Hidden Complexity

I've said it many times:

Never use a tool you couldn't write yourself.

That is - make sure you understand what's going on under the hood.

In AP we've been playing with ArrayLists. The problem for today? Create an ArrayList with consecutive integers and then write a routine that will randomize the ArrayList.

For example, you might start with this ArrayList:

0,1,2,3,4,5

and end up with

3,5,1,4,2,0

First cut, the students grabbed a random element from the ArrayList, removed it, and added it to the end of a new list. Then repeat until the original list is empty and the new one is randomized. Then return the list.
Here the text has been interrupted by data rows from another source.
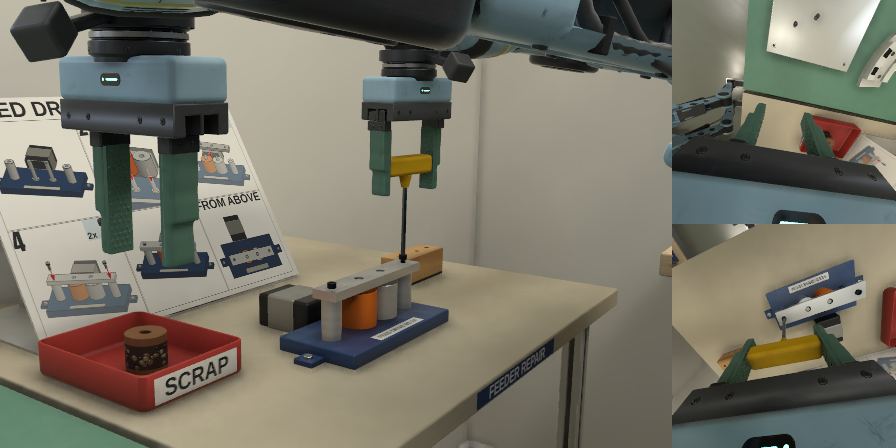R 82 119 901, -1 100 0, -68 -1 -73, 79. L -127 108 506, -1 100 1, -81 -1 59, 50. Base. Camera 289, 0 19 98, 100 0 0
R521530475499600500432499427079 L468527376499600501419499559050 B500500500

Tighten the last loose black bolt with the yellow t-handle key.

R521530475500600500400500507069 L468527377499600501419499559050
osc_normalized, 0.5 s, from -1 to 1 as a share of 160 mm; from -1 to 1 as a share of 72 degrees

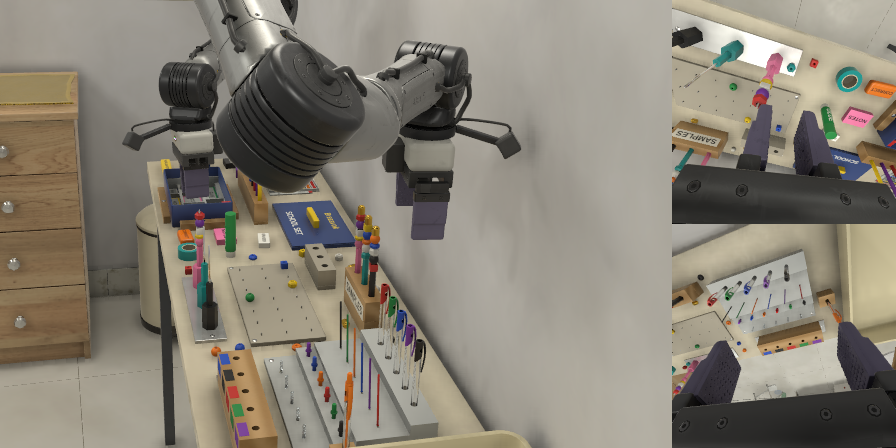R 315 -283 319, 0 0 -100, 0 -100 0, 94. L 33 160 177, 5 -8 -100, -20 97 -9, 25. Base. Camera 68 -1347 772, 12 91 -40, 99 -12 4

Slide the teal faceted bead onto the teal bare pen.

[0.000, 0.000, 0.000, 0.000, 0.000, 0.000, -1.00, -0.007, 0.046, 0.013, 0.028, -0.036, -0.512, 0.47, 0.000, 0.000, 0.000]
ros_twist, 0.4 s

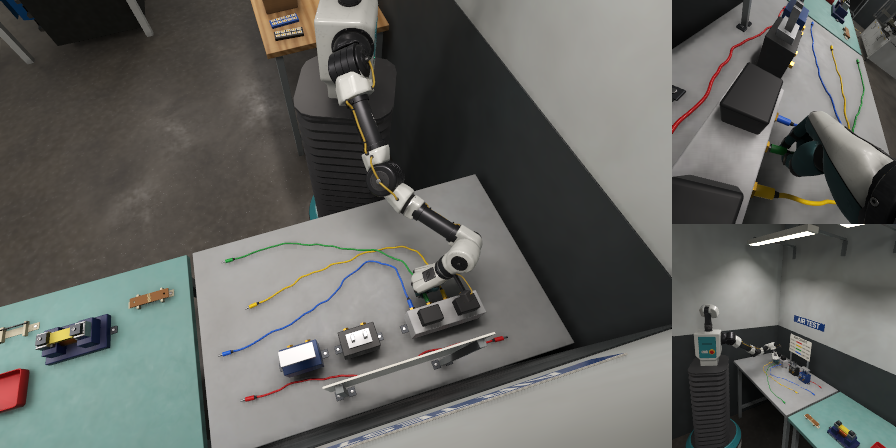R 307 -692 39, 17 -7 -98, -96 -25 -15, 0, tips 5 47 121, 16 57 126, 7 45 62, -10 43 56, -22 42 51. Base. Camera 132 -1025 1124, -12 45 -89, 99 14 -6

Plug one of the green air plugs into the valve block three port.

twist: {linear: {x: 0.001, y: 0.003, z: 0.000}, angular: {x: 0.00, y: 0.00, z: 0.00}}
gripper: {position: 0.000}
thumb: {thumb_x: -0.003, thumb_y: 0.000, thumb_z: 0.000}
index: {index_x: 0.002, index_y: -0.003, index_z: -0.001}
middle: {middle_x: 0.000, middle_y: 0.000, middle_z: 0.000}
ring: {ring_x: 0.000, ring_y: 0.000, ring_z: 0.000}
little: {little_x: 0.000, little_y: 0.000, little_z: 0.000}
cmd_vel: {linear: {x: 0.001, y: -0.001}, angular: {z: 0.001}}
public ArrayList<Integer> shuffle1(ArrayList<Integer> l){
ArrayList<Integer> result = new ArrayList<Integer>();
while (l.size()>0){
int i = rnd.nextInt(l.size());
int v = l.remove(i);
result.add(v);
}
return result;
}

Looks good.

Version two was much the same but after it removed a random value, it added it to the end of the same ArrayList:

public ArrayList<Integer> shuffle2(ArrayList<Integer> l){
ArrayList<Integer> result = new ArrayList<Integer>();
for (int s=l.size();s>0;s--) {
int i = rnd.nextInt(s);
int v = l.remove(i);
l.add(v);
}
return l;
}

Then it was time to time. Both seemed pretty quick but as our data set grew things seemed strange:

Size	Time
100,000	2 seconds
200,000	7 seconds
400,000	26 seonds

We're just looping through an ArrayList, what's going on? When we double the size of the list, it should just take double the time.

Since the class already wrote their own ArrayList implementation, they were quick to realize that every time we removed an item from the original Array, we were doing a linear or O(n) operation. That means our algorithms, which look linear, are in fact O(N²).

Can we do better? You bet. They just changed the remove and add to using get and set. Instead off removing an item and re-inserting it, just swap the randomly selected item with the last element:

public ArrayList<Integer> shuffle3(ArrayList<Integer> l){
ArrayList<Integer> result = new ArrayList<Integer>();
for (int s=l.size();s>0;s--) {
int i = rnd.nextInt(s);

int tmp = l.get(i);
l.set(i, l.get(s-1));
l.set(s-1,tmp);
}
return l;
}

No removes so no hidden linear component.

The run time?

Size	Time
100,000	.15 seconds
200,000	.16 seconds
400,000	.17 seonds

In fact, it took data sets in the size of millions before we even broke more than a couple of seconds.

The algorithm looks the same but understanding what goes on under the hood can make a big difference.

2014-11-17

#pedagogy